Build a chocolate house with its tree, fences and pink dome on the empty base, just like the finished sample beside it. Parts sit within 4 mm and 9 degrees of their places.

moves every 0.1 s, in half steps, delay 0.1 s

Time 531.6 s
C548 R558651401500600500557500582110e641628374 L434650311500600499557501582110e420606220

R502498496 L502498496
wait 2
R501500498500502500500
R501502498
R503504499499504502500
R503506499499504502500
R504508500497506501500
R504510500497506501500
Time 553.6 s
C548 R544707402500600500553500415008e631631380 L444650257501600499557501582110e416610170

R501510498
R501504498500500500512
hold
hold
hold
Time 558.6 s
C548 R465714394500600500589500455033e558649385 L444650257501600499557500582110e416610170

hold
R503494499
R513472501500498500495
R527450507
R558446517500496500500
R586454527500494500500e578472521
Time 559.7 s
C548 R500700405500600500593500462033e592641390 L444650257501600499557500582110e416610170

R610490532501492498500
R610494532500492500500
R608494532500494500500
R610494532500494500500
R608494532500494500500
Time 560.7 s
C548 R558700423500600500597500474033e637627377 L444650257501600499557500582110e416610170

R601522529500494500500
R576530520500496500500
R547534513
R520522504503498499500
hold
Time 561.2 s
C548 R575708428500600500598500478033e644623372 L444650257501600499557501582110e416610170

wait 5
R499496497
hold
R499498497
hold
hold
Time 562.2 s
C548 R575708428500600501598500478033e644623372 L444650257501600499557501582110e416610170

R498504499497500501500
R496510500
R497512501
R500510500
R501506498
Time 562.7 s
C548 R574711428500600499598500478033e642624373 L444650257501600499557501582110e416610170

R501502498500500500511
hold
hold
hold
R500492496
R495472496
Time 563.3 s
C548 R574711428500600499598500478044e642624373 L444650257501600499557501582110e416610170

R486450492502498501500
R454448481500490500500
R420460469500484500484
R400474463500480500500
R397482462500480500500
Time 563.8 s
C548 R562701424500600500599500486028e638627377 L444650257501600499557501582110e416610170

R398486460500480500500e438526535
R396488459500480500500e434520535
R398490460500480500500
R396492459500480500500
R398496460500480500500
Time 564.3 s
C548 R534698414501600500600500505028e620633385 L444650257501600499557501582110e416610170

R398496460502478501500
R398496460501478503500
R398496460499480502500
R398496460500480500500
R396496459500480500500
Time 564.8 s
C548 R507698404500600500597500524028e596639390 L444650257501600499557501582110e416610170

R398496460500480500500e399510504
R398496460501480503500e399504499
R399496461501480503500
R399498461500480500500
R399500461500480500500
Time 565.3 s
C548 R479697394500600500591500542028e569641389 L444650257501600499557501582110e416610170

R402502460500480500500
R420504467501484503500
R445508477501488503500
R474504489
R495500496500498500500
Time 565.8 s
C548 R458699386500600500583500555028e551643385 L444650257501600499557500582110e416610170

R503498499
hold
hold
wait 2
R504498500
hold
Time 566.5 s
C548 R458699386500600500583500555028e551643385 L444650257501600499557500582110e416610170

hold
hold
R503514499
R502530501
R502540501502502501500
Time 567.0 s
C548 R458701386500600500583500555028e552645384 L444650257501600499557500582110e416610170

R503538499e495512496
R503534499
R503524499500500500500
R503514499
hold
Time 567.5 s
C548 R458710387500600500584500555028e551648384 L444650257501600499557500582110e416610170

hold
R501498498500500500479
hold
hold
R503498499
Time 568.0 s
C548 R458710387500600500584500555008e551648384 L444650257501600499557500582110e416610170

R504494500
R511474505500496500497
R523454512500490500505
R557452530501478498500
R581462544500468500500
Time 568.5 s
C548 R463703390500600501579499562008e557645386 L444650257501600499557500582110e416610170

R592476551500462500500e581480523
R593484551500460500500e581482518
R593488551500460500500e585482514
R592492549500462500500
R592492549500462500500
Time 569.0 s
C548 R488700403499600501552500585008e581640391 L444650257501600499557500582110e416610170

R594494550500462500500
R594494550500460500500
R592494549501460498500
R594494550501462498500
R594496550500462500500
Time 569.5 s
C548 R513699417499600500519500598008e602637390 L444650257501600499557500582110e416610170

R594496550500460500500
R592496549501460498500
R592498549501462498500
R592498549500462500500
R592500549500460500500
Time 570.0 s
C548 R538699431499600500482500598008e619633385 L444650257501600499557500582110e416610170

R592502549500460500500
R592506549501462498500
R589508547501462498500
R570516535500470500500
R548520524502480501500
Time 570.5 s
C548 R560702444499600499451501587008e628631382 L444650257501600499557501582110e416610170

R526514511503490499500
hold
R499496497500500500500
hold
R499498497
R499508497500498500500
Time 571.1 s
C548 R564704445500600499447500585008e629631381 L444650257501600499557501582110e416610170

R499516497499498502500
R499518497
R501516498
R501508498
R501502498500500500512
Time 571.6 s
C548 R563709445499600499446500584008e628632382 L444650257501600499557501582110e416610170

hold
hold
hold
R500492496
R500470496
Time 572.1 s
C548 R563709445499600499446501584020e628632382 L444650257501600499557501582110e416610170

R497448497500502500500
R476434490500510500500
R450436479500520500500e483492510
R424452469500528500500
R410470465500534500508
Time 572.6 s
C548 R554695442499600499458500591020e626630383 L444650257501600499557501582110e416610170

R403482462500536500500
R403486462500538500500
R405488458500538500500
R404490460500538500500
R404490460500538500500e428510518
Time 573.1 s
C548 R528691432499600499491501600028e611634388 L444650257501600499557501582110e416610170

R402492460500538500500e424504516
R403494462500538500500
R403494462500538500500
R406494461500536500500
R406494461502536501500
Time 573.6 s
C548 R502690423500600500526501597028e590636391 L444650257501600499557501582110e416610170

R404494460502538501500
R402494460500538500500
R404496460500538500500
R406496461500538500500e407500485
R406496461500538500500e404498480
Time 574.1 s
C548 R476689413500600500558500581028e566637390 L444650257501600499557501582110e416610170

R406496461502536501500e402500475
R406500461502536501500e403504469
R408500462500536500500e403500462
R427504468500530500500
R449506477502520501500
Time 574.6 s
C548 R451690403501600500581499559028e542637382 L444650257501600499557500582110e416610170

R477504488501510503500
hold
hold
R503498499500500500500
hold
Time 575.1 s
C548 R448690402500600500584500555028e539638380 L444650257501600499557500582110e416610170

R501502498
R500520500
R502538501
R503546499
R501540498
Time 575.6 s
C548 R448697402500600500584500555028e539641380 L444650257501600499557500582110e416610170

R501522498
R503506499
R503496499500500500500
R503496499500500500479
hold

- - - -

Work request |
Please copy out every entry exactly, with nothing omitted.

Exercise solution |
Build a chocolate house with its tree, fences and pink dome on the empty base, just like the finished sample beside it. Parts sit within 4 mm and 9 degrees of their places.

moves every 0.1 s, in half steps, delay 0.1 s

Time 531.6 s
C548 R558651401500600500557500582110e641628374 L434650311500600499557501582110e420606220

R502498496 L502498496
wait 2
R501500498500502500500
R501502498
R503504499499504502500
R503506499499504502500
R504508500497506501500
R504510500497506501500
Time 553.6 s
C548 R544707402500600500553500415008e631631380 L444650257501600499557501582110e416610170

R501510498
R501504498500500500512
hold
hold
hold
Time 558.6 s
C548 R465714394500600500589500455033e558649385 L444650257501600499557500582110e416610170

hold
R503494499
R513472501500498500495
R527450507
R558446517500496500500
R586454527500494500500e578472521
Time 559.7 s
C548 R500700405500600500593500462033e592641390 L444650257501600499557500582110e416610170

R610490532501492498500
R610494532500492500500
R608494532500494500500
R610494532500494500500
R608494532500494500500
Time 560.7 s
C548 R558700423500600500597500474033e637627377 L444650257501600499557500582110e416610170

R601522529500494500500
R576530520500496500500
R547534513
R520522504503498499500
hold
Time 561.2 s
C548 R575708428500600500598500478033e644623372 L444650257501600499557501582110e416610170

wait 5
R499496497
hold
R499498497
hold
hold
Time 562.2 s
C548 R575708428500600501598500478033e644623372 L444650257501600499557501582110e416610170

R498504499497500501500
R496510500
R497512501
R500510500
R501506498
Time 562.7 s
C548 R574711428500600499598500478033e642624373 L444650257501600499557501582110e416610170

R501502498500500500511
hold
hold
hold
R500492496
R495472496
Time 563.3 s
C548 R574711428500600499598500478044e642624373 L444650257501600499557501582110e416610170

R486450492502498501500
R454448481500490500500
R420460469500484500484
R400474463500480500500
R397482462500480500500
Time 563.8 s
C548 R562701424500600500599500486028e638627377 L444650257501600499557501582110e416610170

R398486460500480500500e438526535
R396488459500480500500e434520535
R398490460500480500500
R396492459500480500500
R398496460500480500500
Time 564.3 s
C548 R534698414501600500600500505028e620633385 L444650257501600499557501582110e416610170

R398496460502478501500
R398496460501478503500
R398496460499480502500
R398496460500480500500
R396496459500480500500
Time 564.8 s
C548 R507698404500600500597500524028e596639390 L444650257501600499557501582110e416610170

R398496460500480500500e399510504
R398496460501480503500e399504499
R399496461501480503500
R399498461500480500500
R399500461500480500500
Time 565.3 s
C548 R479697394500600500591500542028e569641389 L444650257501600499557501582110e416610170

R402502460500480500500
R420504467501484503500
R445508477501488503500
R474504489
R495500496500498500500
Time 565.8 s
C548 R458699386500600500583500555028e551643385 L444650257501600499557500582110e416610170

R503498499
hold
hold
wait 2
R504498500
hold
Time 566.5 s
C548 R458699386500600500583500555028e551643385 L444650257501600499557500582110e416610170

hold
hold
R503514499
R502530501
R502540501502502501500
Time 567.0 s
C548 R458701386500600500583500555028e552645384 L444650257501600499557500582110e416610170

R503538499e495512496
R503534499
R503524499500500500500
R503514499
hold
Time 567.5 s
C548 R458710387500600500584500555028e551648384 L444650257501600499557500582110e416610170

hold
R501498498500500500479
hold
hold
R503498499
Time 568.0 s
C548 R458710387500600500584500555008e551648384 L444650257501600499557500582110e416610170

R504494500
R511474505500496500497
R523454512500490500505
R557452530501478498500
R581462544500468500500
Time 568.5 s
C548 R463703390500600501579499562008e557645386 L444650257501600499557500582110e416610170

R592476551500462500500e581480523
R593484551500460500500e581482518
R593488551500460500500e585482514
R592492549500462500500
R592492549500462500500
Time 569.0 s
C548 R488700403499600501552500585008e581640391 L444650257501600499557500582110e416610170

R594494550500462500500
R594494550500460500500
R592494549501460498500
R594494550501462498500
R594496550500462500500
Time 569.5 s
C548 R513699417499600500519500598008e602637390 L444650257501600499557500582110e416610170

R594496550500460500500
R592496549501460498500
R592498549501462498500
R592498549500462500500
R592500549500460500500
Time 570.0 s
C548 R538699431499600500482500598008e619633385 L444650257501600499557500582110e416610170

R592502549500460500500
R592506549501462498500
R589508547501462498500
R570516535500470500500
R548520524502480501500
Time 570.5 s
C548 R560702444499600499451501587008e628631382 L444650257501600499557501582110e416610170

R526514511503490499500
hold
R499496497500500500500
hold
R499498497
R499508497500498500500
Time 571.1 s
C548 R564704445500600499447500585008e629631381 L444650257501600499557501582110e416610170

R499516497499498502500
R499518497
R501516498
R501508498
R501502498500500500512
Time 571.6 s
C548 R563709445499600499446500584008e628632382 L444650257501600499557501582110e416610170

hold
hold
hold
R500492496
R500470496
Time 572.1 s
C548 R563709445499600499446501584020e628632382 L444650257501600499557501582110e416610170

R497448497500502500500
R476434490500510500500
R450436479500520500500e483492510
R424452469500528500500
R410470465500534500508
Time 572.6 s
C548 R554695442499600499458500591020e626630383 L444650257501600499557501582110e416610170

R403482462500536500500
R403486462500538500500
R405488458500538500500
R404490460500538500500
R404490460500538500500e428510518
Time 573.1 s
C548 R528691432499600499491501600028e611634388 L444650257501600499557501582110e416610170

R402492460500538500500e424504516
R403494462500538500500
R403494462500538500500
R406494461500536500500
R406494461502536501500
Time 573.6 s
C548 R502690423500600500526501597028e590636391 L444650257501600499557501582110e416610170

R404494460502538501500
R402494460500538500500
R404496460500538500500
R406496461500538500500e407500485
R406496461500538500500e404498480
Time 574.1 s
C548 R476689413500600500558500581028e566637390 L444650257501600499557501582110e416610170

R406496461502536501500e402500475
R406500461502536501500e403504469
R408500462500536500500e403500462
R427504468500530500500
R449506477502520501500
Time 574.6 s
C548 R451690403501600500581499559028e542637382 L444650257501600499557500582110e416610170

R477504488501510503500
hold
hold
R503498499500500500500
hold
Time 575.1 s
C548 R448690402500600500584500555028e539638380 L444650257501600499557500582110e416610170

R501502498
R500520500
R502538501
R503546499
R501540498
Time 575.6 s
C548 R448697402500600500584500555028e539641380 L444650257501600499557500582110e416610170

R501522498
R503506499
R503496499500500500500
R503496499500500500479
hold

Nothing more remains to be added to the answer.